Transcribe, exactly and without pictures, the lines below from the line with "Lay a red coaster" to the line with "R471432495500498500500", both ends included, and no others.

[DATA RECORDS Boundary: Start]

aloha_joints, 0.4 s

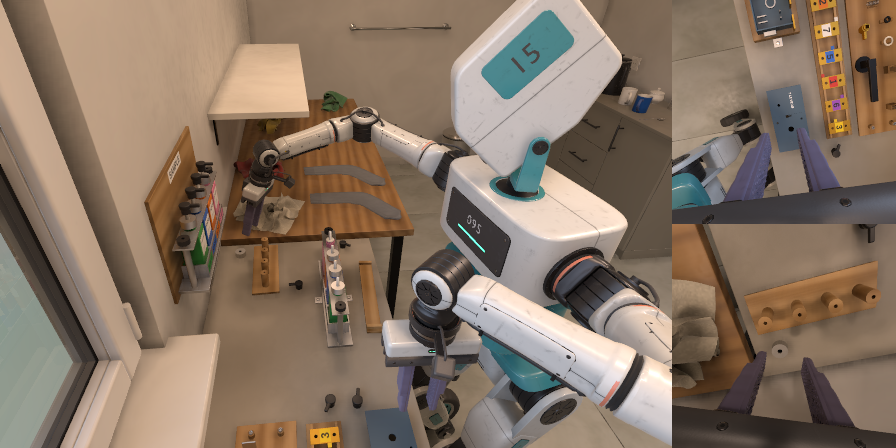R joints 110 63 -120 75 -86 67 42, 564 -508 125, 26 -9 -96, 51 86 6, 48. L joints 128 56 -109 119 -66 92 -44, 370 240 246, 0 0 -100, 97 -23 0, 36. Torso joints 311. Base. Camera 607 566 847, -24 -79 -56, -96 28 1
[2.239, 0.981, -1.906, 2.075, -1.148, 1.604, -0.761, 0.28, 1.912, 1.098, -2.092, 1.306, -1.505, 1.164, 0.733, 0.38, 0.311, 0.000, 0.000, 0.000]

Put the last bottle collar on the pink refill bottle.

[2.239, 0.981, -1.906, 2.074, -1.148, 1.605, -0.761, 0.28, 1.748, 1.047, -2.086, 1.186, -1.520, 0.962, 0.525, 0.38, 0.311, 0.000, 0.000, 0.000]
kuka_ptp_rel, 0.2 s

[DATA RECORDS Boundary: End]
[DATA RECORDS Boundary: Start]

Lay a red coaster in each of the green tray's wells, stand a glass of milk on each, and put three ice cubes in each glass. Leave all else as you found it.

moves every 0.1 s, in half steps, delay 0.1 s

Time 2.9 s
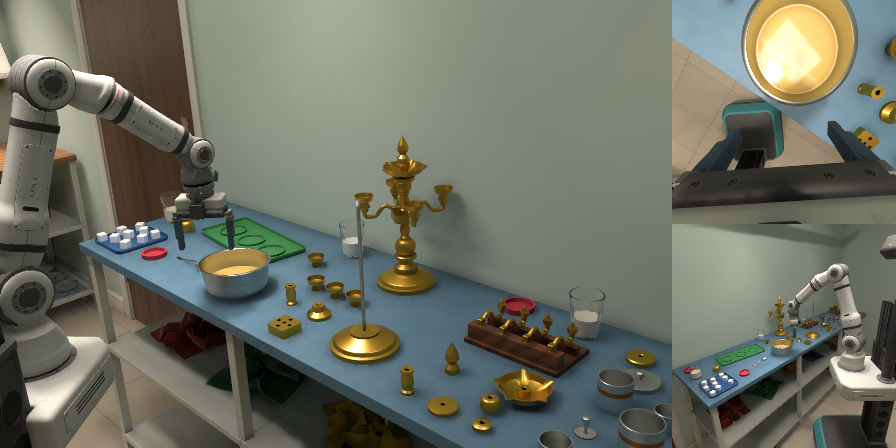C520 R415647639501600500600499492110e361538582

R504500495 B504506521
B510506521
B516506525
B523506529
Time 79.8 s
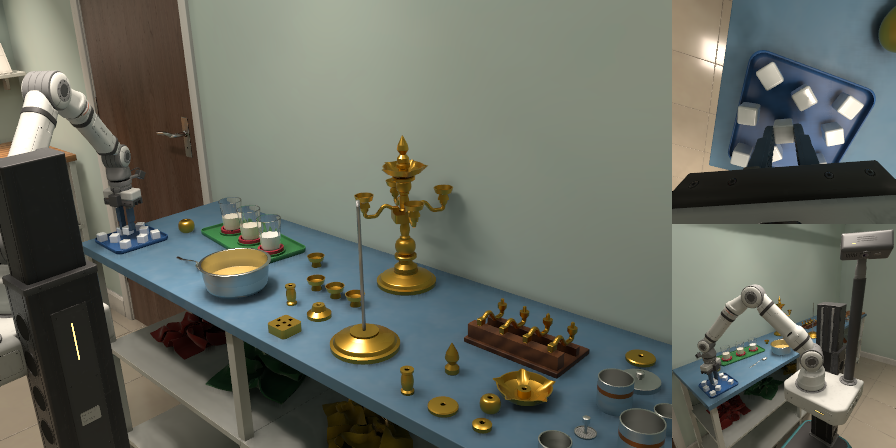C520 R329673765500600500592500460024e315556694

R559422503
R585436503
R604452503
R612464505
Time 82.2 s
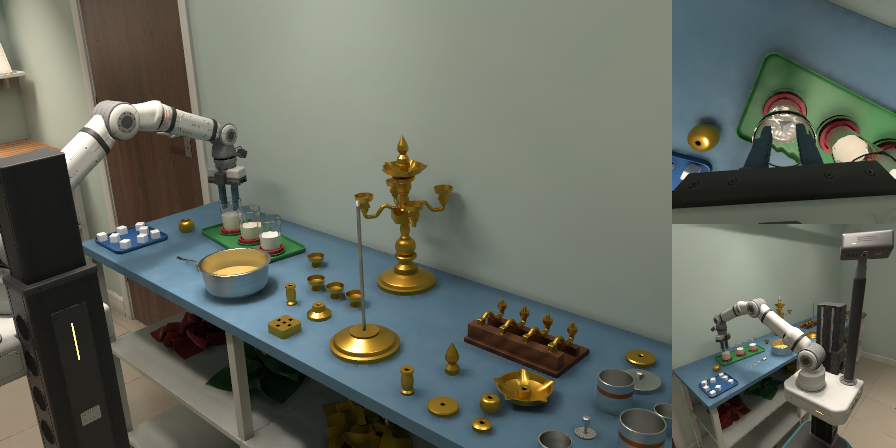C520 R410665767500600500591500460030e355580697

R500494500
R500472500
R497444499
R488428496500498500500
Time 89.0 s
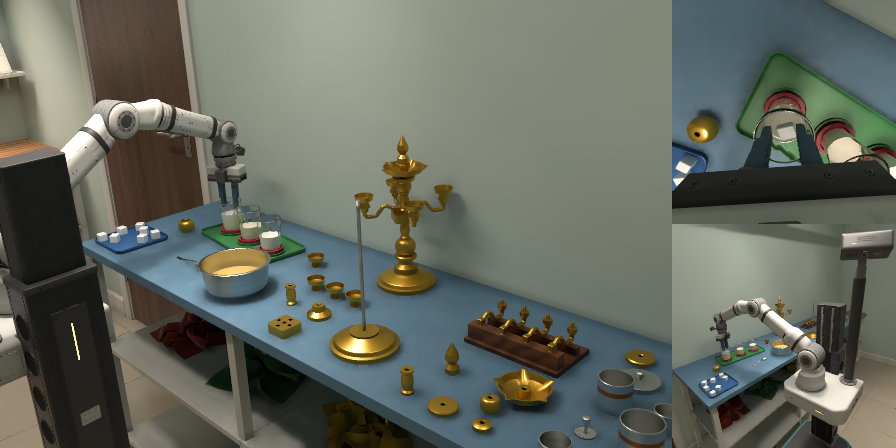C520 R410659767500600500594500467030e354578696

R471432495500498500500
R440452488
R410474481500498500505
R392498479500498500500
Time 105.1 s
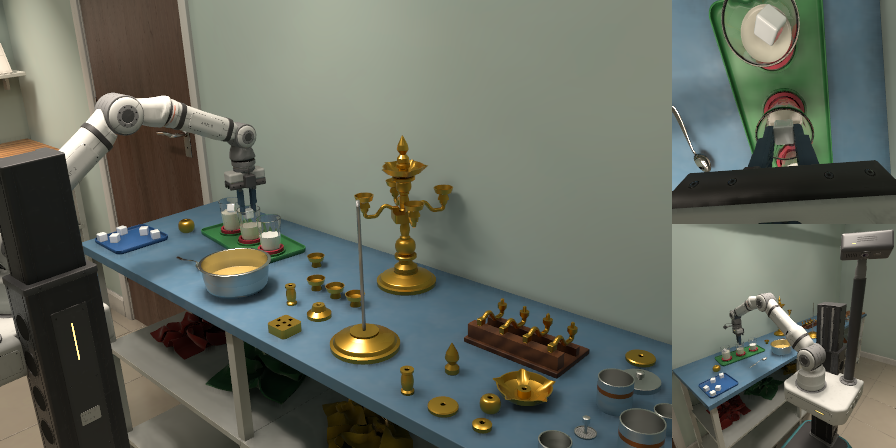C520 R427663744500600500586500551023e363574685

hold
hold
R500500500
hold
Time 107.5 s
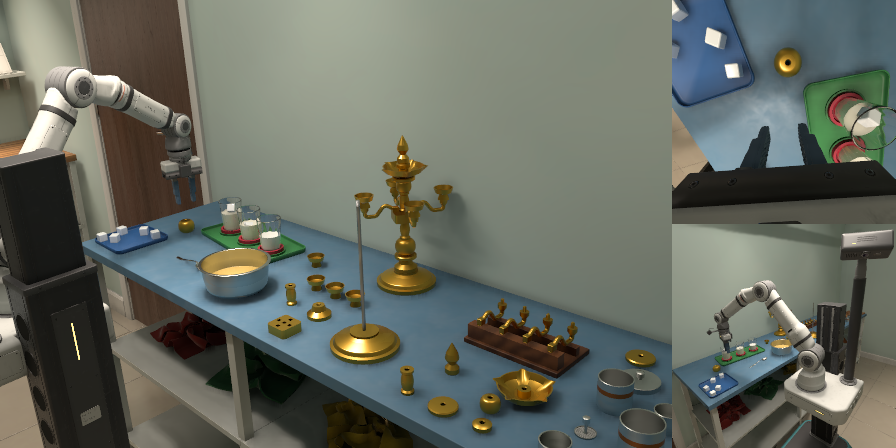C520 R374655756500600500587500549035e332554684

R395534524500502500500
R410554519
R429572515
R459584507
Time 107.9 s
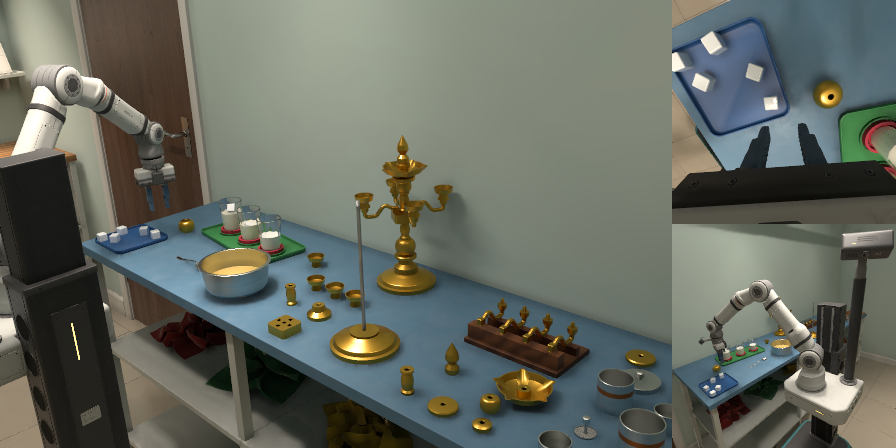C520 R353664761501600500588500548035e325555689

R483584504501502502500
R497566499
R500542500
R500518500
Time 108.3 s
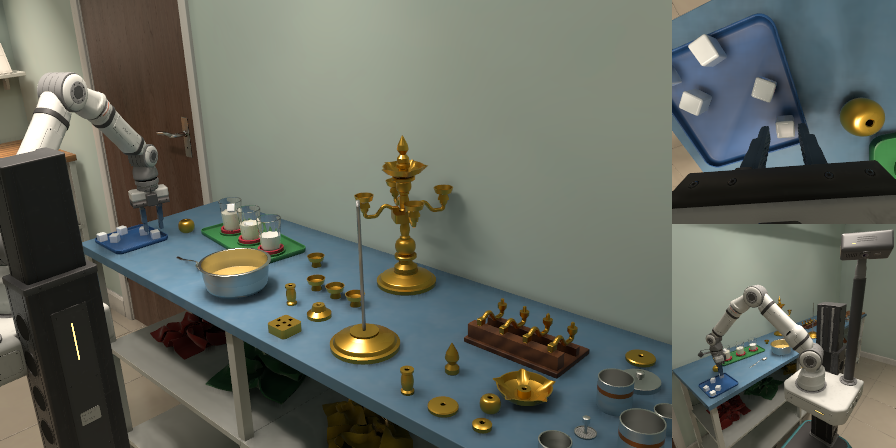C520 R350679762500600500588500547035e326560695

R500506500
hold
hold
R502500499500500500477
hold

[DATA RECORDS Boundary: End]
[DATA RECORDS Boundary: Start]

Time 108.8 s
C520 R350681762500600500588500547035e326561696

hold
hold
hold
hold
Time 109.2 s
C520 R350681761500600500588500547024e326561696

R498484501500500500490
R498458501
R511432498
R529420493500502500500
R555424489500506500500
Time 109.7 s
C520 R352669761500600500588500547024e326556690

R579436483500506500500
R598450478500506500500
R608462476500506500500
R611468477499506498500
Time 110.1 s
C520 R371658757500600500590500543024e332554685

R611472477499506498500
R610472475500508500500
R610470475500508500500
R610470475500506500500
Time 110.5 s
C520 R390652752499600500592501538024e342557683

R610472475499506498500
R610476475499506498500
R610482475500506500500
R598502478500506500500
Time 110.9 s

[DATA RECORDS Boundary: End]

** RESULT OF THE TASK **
Lay a red coaster in each of the green tray's wells, stand a glass of milk on each, and put three ice cubes in each glass. Leave all else as you found it.

moves every 0.1 s, in half steps, delay 0.1 s

Time 2.9 s
C520 R415647639501600500600499492110e361538582

R504500495 B504506521
B510506521
B516506525
B523506529
Time 79.8 s
C520 R329673765500600500592500460024e315556694

R559422503
R585436503
R604452503
R612464505
Time 82.2 s
C520 R410665767500600500591500460030e355580697

R500494500
R500472500
R497444499
R488428496500498500500
Time 89.0 s
C520 R410659767500600500594500467030e354578696

R471432495500498500500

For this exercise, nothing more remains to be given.